AgentSkillsCN

bit-optimization

针对精简数据结构的位级优化模式。当您需要优化 rank/select、popcount,或平衡括号运算时,这一技能将助您事半功倍。触发条件包括“rank”、“select”、“popcount”、“位操作”、“查找表”、“优化”等术语。

SKILL.md
--- frontmatter
name: bit-optimization
description: Bit-level optimization patterns for succinct data structures. Use when optimizing rank/select, popcount, or balanced parentheses operations. Triggers on terms like "rank", "select", "popcount", "bit manipulation", "lookup table", "optimization".

Bit-Level Optimization Patterns

Learnings from optimizing succinct data structure operations.

Comprehensive documentation: See docs/optimizations/ for full technique reference:

Byte-Level Lookup Tables

When to use: Scanning bits one-at-a-time is slow (64 iterations per word). Use 256-entry lookup tables to process 8 bits at once.

Pattern: Two-Level Lookup

rust
// Precompute at compile time
const BYTE_MIN_EXCESS: [i8; 256] = { /* min prefix sum for each byte value */ };
const BYTE_TOTAL_EXCESS: [i8; 256] = { /* total excess (popcount*2 - 8) */ };
const BYTE_FIND_CLOSE: [[u8; 16]; 256] = { /* 2D: byte_value x initial_excess */ };

fn find_close_in_word_fast(word: u64, initial_excess: i32) -> Option<usize> {
    let bytes = word.to_le_bytes();
    let mut excess = initial_excess;

    for (i, &byte_val) in bytes.iter().enumerate() {
        // Level 1: Can the result be in this byte?
        let min_excess_in_byte = BYTE_MIN_EXCESS[byte_val as usize] as i32;
        if excess + min_excess_in_byte <= 0 {
            // Level 2: Find exact position within byte
            if excess <= 16 {
                let match_pos = BYTE_FIND_CLOSE[byte_val as usize][(excess - 1) as usize];
                return Some(i * 8 + match_pos as usize);
            }
            // Fallback for excess > 16: bit-by-bit scan of this byte only
        }
        excess += BYTE_TOTAL_EXCESS[byte_val as usize] as i32;
    }
    None
}

Key Insights

  1. Two-level lookup: First check if result is in this byte (fast), then find exact position
  2. Compile-time computation: Use const blocks for zero runtime overhead
  3. Hierarchical skip: Skip entire bytes/words when result can't be there
  4. Fallback for edge cases: Handle out-of-range lookup indices with bit scan

Results

  • 50-90% speedup for BP operations
  • ~90% speedup for construction
  • Deep nesting: 221ns vs 450ns (51% improvement)

Cumulative Index Pattern

When to use: O(n) operation called O(n) times = O(n^2). Add index for O(log n).

rust
// Build cumulative popcount index
fn build_rank_index(words: &[u64]) -> Vec<u32> {
    let mut rank = Vec::with_capacity(words.len() + 1);
    let mut cumulative: u32 = 0;
    rank.push(0);
    for &word in words {
        cumulative += word.count_ones();
        rank.push(cumulative);
    }
    rank
}

// Binary search for select
fn select1(&self, k: usize) -> Option<usize> {
    let k32 = k as u32;
    let mut lo = 0;
    let mut hi = self.words.len();
    while lo < hi {
        let mid = lo + (hi - lo) / 2;
        if self.rank[mid + 1] <= k32 { lo = mid + 1; }
        else { hi = mid; }
    }
    // Scan within word for exact bit position
    let word_rank = self.rank[lo];
    let remaining = k32 - word_rank;
    select_in_word(self.words[lo], remaining as u32).map(|b| lo * 64 + b as usize)
}

Result: 627x speedup (2.76s to 4.4ms) when select is called per result.

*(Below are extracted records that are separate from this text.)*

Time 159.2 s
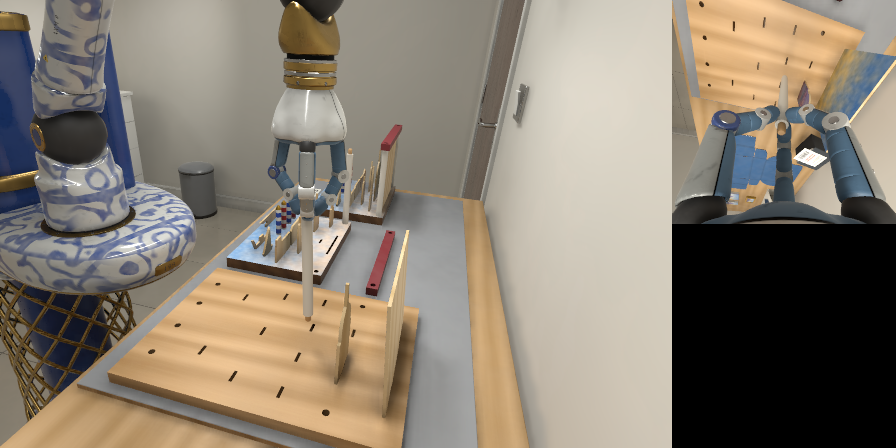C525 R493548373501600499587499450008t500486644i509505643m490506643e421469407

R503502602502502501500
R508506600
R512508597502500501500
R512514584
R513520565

Exponential Search for Sequential Select

When to use: Select queries during iteration (.users[]) access sequential positions.

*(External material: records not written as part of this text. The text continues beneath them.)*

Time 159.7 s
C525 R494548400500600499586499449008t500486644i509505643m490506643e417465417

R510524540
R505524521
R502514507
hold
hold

Pattern: Galloping from Hint

rust
fn select_with_hint(ib_rank: &[u32], k: usize, hint: usize) -> Option<usize> {
    let k32 = k as u32;
    let n = ib_rank.len() - 1;
    let hint = hint.min(n.saturating_sub(1));

    // Check direction from hint
    let (lo, hi) = if ib_rank[hint + 1] <= k32 {
        // Gallop forward: 1, 2, 4, 8, ... until overshoot
        let mut bound = 1;
        let mut prev = hint;
        loop {
            let next = (hint + bound).min(n);
            if next >= n || ib_rank[next + 1] > k32 {
                break (prev, next);
            }
            prev = next;
            bound *= 2;
        }
    } else {
        // Gallop backward
        // ...
    };

    // Binary search within narrowed range [lo, hi]
}

Results

Access PatternBinary SearchExponential SearchSpeedup
Sequential335 us102 us3.3x
Random780 us1.07 ms0.7x (regression)

Trade-off

Exponential search adds ~37% overhead for random access. Consider providing two methods:

  • select1_from(k, hint) - Fast for sequential (iteration)
  • select1_binary(k) - Fast for random (indexed lookup)

Hierarchical Skip Pattern

When searching for a position in a bitvector:

  1. L2 blocks (1024 words): Skip if block's min-excess can't contain result
  2. L1 blocks (32 words): Skip if block's min-excess can't contain result
  3. L0 words (1 word): Skip if word's min-excess can't contain result
  4. Bytes (8 bits): Skip if byte's min-excess can't contain result
  5. Bits: Final scan within byte

Each level has precomputed statistics enabling O(1) skip decision.

Critical Lesson: Benchmark Against Production

Problem: PFSM batched processing appeared to be 40% improvement, but was actually 25% slower than production.

What Happened

ImplementationThroughputRole
pfsm_optimized.rs516-578 MiB/sProduction (deployed)
pfsm_simd.rs (batched)398-461 MiB/sNew attempt
pfsm.rs (basic)282-344 MiB/sReference implementation

The batched approach was benchmarked against pfsm.rs (basic reference), showing 40% improvement. But pfsm_optimized.rs was already deployed and was 25% faster.

The Rule

ALWAYS benchmark new optimizations against ALL existing implementations:

rust
// RIGHT: Compare against everything, including production
group.bench_function("basic", |b| b.iter(|| pfsm::process(json)));
group.bench_function("batched", |b| b.iter(|| pfsm_simd::process(json)));
group.bench_function("production", |b| b.iter(|| pfsm_optimized::process(json)));

Checklist Before Declaring "Optimization Success"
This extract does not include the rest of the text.